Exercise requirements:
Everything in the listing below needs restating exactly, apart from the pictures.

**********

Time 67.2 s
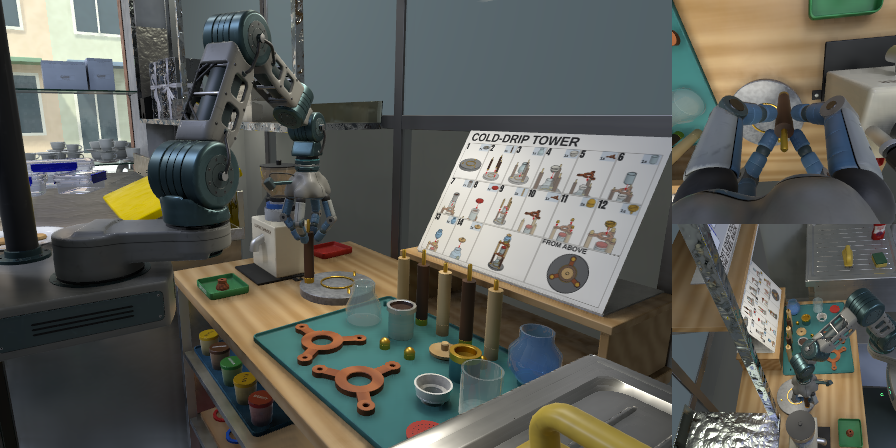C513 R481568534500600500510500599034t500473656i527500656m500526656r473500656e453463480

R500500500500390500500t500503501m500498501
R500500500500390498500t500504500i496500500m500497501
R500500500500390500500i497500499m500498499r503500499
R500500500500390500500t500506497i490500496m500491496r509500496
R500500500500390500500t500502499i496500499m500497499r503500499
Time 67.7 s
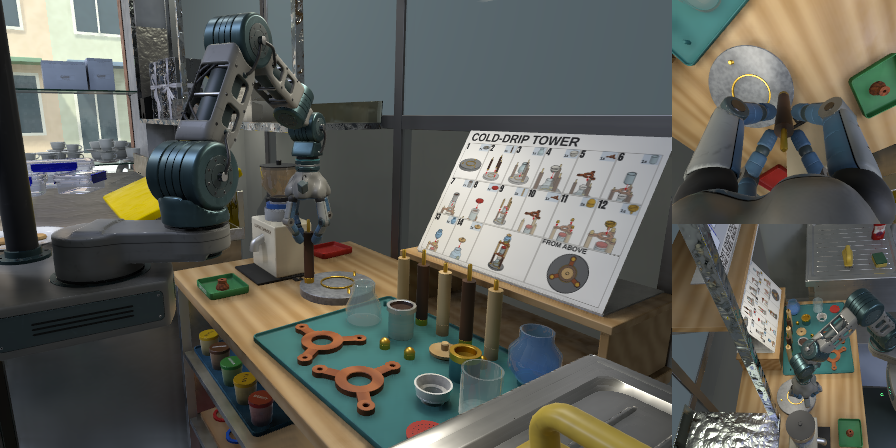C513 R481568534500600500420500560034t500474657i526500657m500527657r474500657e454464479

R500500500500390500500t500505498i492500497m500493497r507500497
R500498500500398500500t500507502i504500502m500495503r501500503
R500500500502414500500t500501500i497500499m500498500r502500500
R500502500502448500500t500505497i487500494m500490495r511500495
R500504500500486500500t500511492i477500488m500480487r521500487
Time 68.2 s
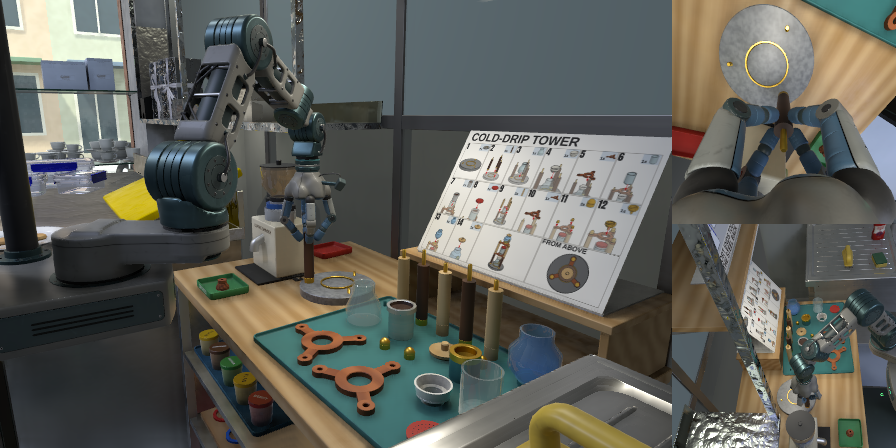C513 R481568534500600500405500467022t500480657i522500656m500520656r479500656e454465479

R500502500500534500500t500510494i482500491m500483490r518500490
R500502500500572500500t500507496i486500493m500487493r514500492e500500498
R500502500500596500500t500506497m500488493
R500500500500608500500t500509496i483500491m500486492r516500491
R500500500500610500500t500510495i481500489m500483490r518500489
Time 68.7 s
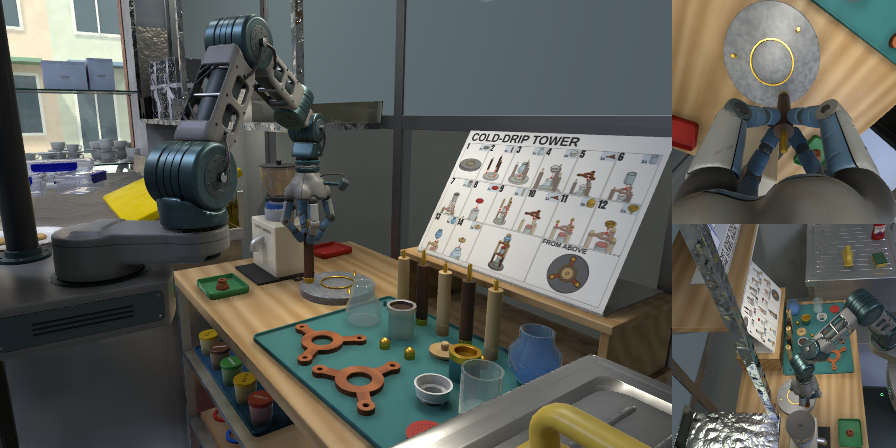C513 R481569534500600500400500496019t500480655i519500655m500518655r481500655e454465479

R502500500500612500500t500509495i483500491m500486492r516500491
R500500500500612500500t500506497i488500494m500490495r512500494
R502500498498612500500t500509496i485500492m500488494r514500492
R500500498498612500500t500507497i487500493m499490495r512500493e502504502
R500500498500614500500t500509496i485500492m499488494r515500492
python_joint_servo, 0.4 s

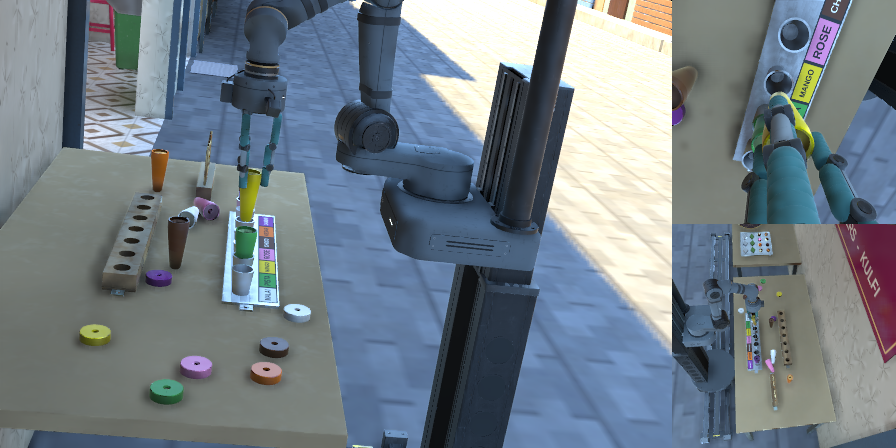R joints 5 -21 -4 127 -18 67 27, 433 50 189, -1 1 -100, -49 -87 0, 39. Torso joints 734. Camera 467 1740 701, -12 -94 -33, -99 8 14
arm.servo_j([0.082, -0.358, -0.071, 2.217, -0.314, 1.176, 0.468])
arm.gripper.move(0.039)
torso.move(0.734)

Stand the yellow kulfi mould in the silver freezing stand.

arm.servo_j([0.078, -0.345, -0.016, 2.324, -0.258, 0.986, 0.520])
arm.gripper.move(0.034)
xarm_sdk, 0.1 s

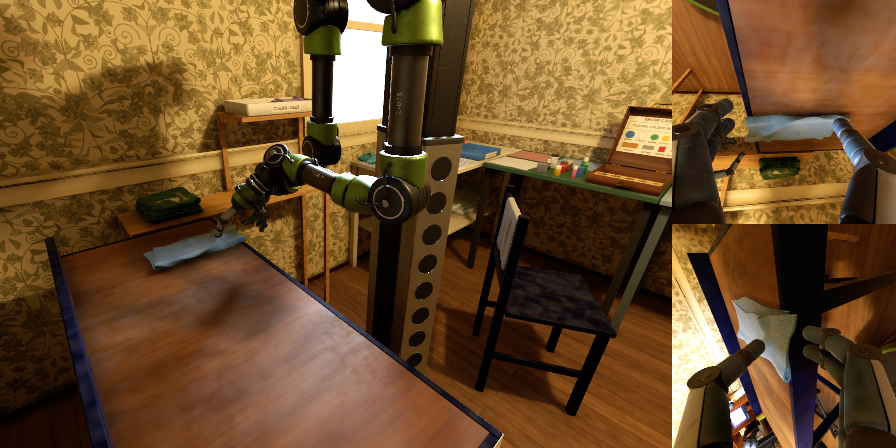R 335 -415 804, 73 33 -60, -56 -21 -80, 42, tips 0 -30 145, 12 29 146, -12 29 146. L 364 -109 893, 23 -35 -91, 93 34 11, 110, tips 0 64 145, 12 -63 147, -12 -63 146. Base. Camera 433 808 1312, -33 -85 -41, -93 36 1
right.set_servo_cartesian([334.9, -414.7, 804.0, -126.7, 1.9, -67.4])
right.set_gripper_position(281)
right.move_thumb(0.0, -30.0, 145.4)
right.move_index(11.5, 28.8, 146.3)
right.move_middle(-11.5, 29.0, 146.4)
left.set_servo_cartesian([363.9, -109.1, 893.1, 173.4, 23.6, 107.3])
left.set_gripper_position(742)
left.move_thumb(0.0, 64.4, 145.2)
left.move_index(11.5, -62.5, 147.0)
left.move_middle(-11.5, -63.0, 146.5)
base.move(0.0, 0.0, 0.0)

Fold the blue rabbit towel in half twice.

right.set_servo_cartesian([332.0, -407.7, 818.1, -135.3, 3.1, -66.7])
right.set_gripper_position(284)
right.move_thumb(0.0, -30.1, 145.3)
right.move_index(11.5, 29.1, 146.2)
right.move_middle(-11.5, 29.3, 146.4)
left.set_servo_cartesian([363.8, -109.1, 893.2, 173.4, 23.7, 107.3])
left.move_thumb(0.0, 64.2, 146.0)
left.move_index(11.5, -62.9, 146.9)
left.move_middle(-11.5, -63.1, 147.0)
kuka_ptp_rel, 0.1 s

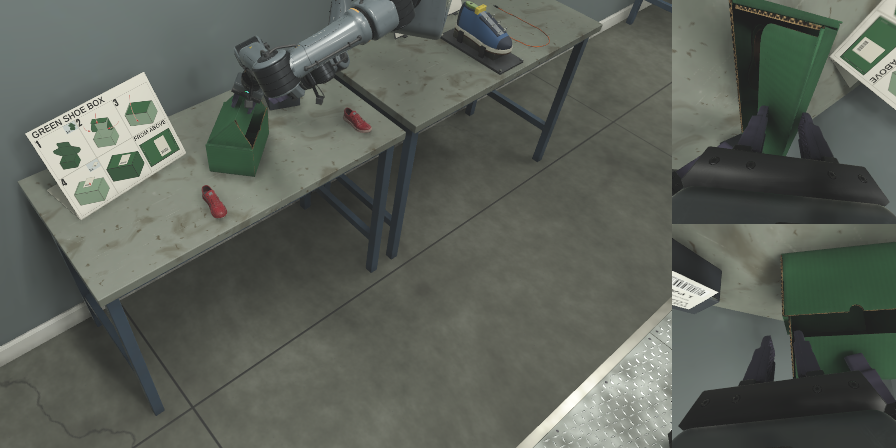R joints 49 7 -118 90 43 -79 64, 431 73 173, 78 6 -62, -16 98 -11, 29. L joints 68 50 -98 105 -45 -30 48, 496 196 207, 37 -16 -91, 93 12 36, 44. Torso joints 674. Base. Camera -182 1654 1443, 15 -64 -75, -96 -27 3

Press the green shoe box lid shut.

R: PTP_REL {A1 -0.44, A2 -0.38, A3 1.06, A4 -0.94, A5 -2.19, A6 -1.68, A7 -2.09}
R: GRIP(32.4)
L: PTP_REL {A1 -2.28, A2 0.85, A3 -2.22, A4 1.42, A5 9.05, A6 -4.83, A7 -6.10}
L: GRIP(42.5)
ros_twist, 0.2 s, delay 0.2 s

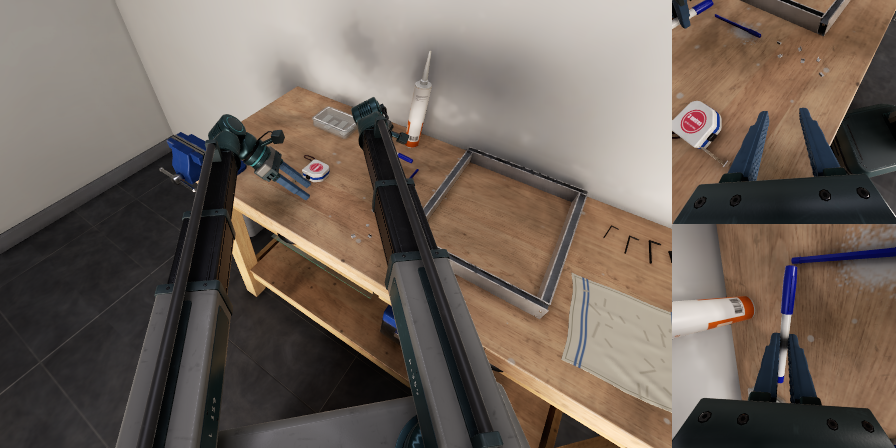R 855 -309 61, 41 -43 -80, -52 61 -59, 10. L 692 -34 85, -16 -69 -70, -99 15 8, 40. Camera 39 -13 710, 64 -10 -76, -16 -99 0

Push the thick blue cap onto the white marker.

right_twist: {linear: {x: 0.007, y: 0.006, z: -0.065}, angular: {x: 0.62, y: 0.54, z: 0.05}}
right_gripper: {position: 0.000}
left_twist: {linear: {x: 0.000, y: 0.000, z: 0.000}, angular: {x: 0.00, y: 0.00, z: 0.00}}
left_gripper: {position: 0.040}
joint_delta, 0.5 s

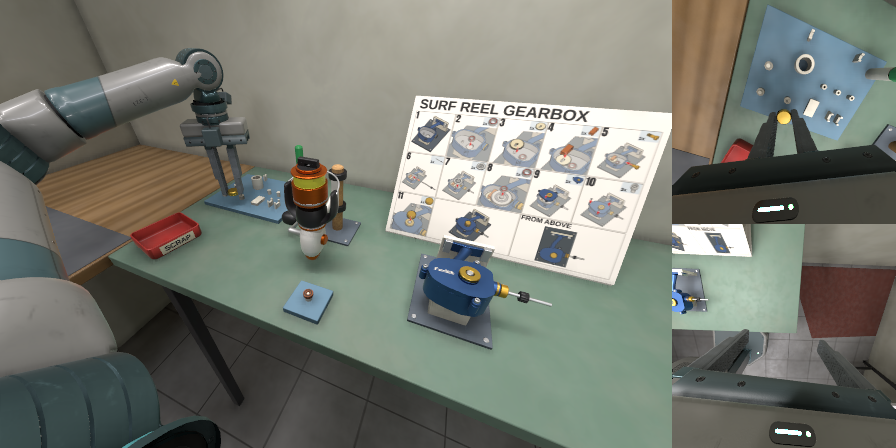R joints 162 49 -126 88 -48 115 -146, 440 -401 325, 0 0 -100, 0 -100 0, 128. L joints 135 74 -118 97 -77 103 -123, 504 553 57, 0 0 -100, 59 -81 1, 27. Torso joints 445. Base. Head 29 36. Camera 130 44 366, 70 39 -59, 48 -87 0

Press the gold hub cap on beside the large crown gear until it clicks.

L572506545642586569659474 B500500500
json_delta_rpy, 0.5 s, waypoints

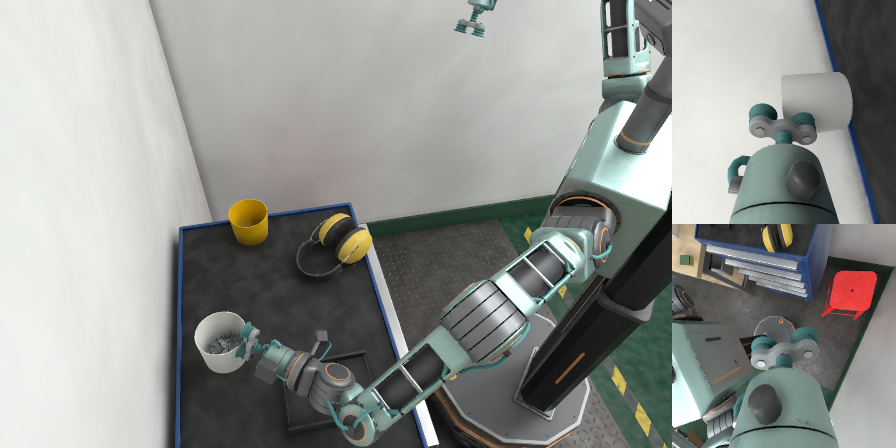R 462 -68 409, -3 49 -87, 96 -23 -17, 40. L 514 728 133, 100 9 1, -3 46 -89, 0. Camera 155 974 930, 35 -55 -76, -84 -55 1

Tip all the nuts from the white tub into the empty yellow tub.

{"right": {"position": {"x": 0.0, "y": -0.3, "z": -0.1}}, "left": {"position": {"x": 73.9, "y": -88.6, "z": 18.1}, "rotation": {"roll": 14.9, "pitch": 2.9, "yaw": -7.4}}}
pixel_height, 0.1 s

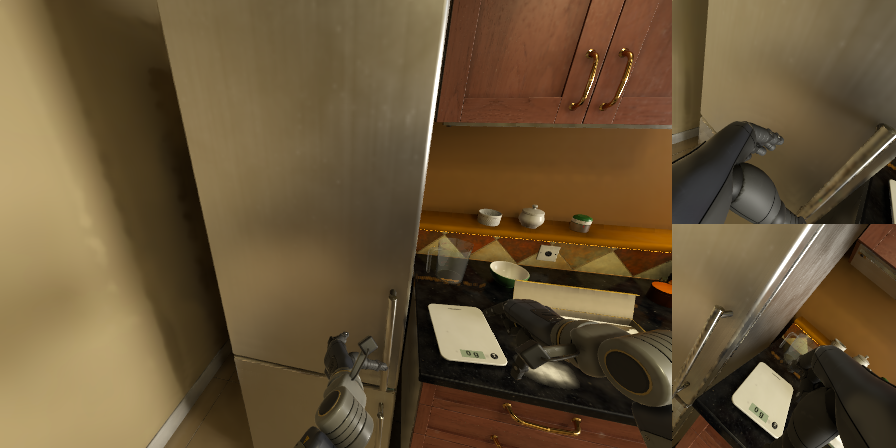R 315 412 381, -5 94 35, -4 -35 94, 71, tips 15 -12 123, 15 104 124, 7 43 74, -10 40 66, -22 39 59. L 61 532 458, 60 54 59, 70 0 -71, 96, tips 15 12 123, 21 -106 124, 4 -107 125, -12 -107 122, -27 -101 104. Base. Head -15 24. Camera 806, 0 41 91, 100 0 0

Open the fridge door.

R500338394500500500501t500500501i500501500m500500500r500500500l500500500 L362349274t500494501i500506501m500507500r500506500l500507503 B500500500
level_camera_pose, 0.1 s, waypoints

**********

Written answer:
Time 67.2 s
C513 R481568534500600500510500599034t500473656i527500656m500526656r473500656e453463480

R500500500500390500500t500503501m500498501
R500500500500390498500t500504500i496500500m500497501
R500500500500390500500i497500499m500498499r503500499
R500500500500390500500t500506497i490500496m500491496r509500496
R500500500500390500500t500502499i496500499m500497499r503500499
Time 67.7 s
C513 R481568534500600500420500560034t500474657i526500657m500527657r474500657e454464479

R500500500500390500500t500505498i492500497m500493497r507500497
R500498500500398500500t500507502i504500502m500495503r501500503
R500500500502414500500t500501500i497500499m500498500r502500500
R500502500502448500500t500505497i487500494m500490495r511500495
R500504500500486500500t500511492i477500488m500480487r521500487
Time 68.2 s
C513 R481568534500600500405500467022t500480657i522500656m500520656r479500656e454465479

R500502500500534500500t500510494i482500491m500483490r518500490
R500502500500572500500t500507496i486500493m500487493r514500492e500500498
R500502500500596500500t500506497m500488493
R500500500500608500500t500509496i483500491m500486492r516500491
R500500500500610500500t500510495i481500489m500483490r518500489
Time 68.7 s
C513 R481569534500600500400500496019t500480655i519500655m500518655r481500655e454465479

R502500500500612500500t500509495i483500491m500486492r516500491
R500500500500612500500t500506497i488500494m500490495r512500494
R502500498498612500500t500509496i485500492m500488494r514500492
R500500498498612500500t500507497i487500493m499490495r512500493e502504502
R500500498500614500500t500509496i485500492m499488494r515500492
python_joint_servo, 0.4 s

R joints 5 -21 -4 127 -18 67 27, 433 50 189, -1 1 -100, -49 -87 0, 39. Torso joints 734. Camera 467 1740 701, -12 -94 -33, -99 8 14
arm.servo_j([0.082, -0.358, -0.071, 2.217, -0.314, 1.176, 0.468])
arm.gripper.move(0.039)
torso.move(0.734)

Stand the yellow kulfi mould in the silver freezing stand.

arm.servo_j([0.078, -0.345, -0.016, 2.324, -0.258, 0.986, 0.520])
arm.gripper.move(0.034)
xarm_sdk, 0.1 s

R 335 -415 804, 73 33 -60, -56 -21 -80, 42, tips 0 -30 145, 12 29 146, -12 29 146. L 364 -109 893, 23 -35 -91, 93 34 11, 110, tips 0 64 145, 12 -63 147, -12 -63 146. Base. Camera 433 808 1312, -33 -85 -41, -93 36 1
right.set_servo_cartesian([334.9, -414.7, 804.0, -126.7, 1.9, -67.4])
right.set_gripper_position(281)
right.move_thumb(0.0, -30.0, 145.4)
right.move_index(11.5, 28.8, 146.3)
right.move_middle(-11.5, 29.0, 146.4)
left.set_servo_cartesian([363.9, -109.1, 893.1, 173.4, 23.6, 107.3])
left.set_gripper_position(742)
left.move_thumb(0.0, 64.4, 145.2)
left.move_index(11.5, -62.5, 147.0)
left.move_middle(-11.5, -63.0, 146.5)
base.move(0.0, 0.0, 0.0)

Fold the blue rabbit towel in half twice.

right.set_servo_cartesian([332.0, -407.7, 818.1, -135.3, 3.1, -66.7])
right.set_gripper_position(284)
right.move_thumb(0.0, -30.1, 145.3)
right.move_index(11.5, 29.1, 146.2)
right.move_middle(-11.5, 29.3, 146.4)
left.set_servo_cartesian([363.8, -109.1, 893.2, 173.4, 23.7, 107.3])
left.move_thumb(0.0, 64.2, 146.0)
left.move_index(11.5, -62.9, 146.9)
left.move_middle(-11.5, -63.1, 147.0)
kuka_ptp_rel, 0.1 s

R joints 49 7 -118 90 43 -79 64, 431 73 173, 78 6 -62, -16 98 -11, 29. L joints 68 50 -98 105 -45 -30 48, 496 196 207, 37 -16 -91, 93 12 36, 44. Torso joints 674. Base. Camera -182 1654 1443, 15 -64 -75, -96 -27 3

Press the green shoe box lid shut.

R: PTP_REL {A1 -0.44, A2 -0.38, A3 1.06, A4 -0.94, A5 -2.19, A6 -1.68, A7 -2.09}
R: GRIP(32.4)
L: PTP_REL {A1 -2.28, A2 0.85, A3 -2.22, A4 1.42, A5 9.05, A6 -4.83, A7 -6.10}
L: GRIP(42.5)
ros_twist, 0.2 s, delay 0.2 s

R 855 -309 61, 41 -43 -80, -52 61 -59, 10. L 692 -34 85, -16 -69 -70, -99 15 8, 40. Camera 39 -13 710, 64 -10 -76, -16 -99 0

Push the thick blue cap onto the white marker.

right_twist: {linear: {x: 0.007, y: 0.006, z: -0.065}, angular: {x: 0.62, y: 0.54, z: 0.05}}
right_gripper: {position: 0.000}
left_twist: {linear: {x: 0.000, y: 0.000, z: 0.000}, angular: {x: 0.00, y: 0.00, z: 0.00}}
left_gripper: {position: 0.040}
joint_delta, 0.5 s

R joints 162 49 -126 88 -48 115 -146, 440 -401 325, 0 0 -100, 0 -100 0, 128. L joints 135 74 -118 97 -77 103 -123, 504 553 57, 0 0 -100, 59 -81 1, 27. Torso joints 445. Base. Head 29 36. Camera 130 44 366, 70 39 -59, 48 -87 0

Press the gold hub cap on beside the large crown gear until it clicks.

L572506545642586569659474 B500500500
json_delta_rpy, 0.5 s, waypoints

R 462 -68 409, -3 49 -87, 96 -23 -17, 40. L 514 728 133, 100 9 1, -3 46 -89, 0. Camera 155 974 930, 35 -55 -76, -84 -55 1

Tip all the nuts from the white tub into the empty yellow tub.

{"right": {"position": {"x": 0.0, "y": -0.3, "z": -0.1}}, "left": {"position": {"x": 73.9, "y": -88.6, "z": 18.1}, "rotation": {"roll": 14.9, "pitch": 2.9, "yaw": -7.4}}}
pixel_height, 0.1 s

R 315 412 381, -5 94 35, -4 -35 94, 71, tips 15 -12 123, 15 104 124, 7 43 74, -10 40 66, -22 39 59. L 61 532 458, 60 54 59, 70 0 -71, 96, tips 15 12 123, 21 -106 124, 4 -107 125, -12 -107 122, -27 -101 104. Base. Head -15 24. Camera 806, 0 41 91, 100 0 0

Open the fridge door.

R500338394500500500501t500500501i500501500m500500500r500500500l500500500 L362349274t500494501i500506501m500507500r500506500l500507503 B500500500
level_camera_pose, 0.1 s, waypoints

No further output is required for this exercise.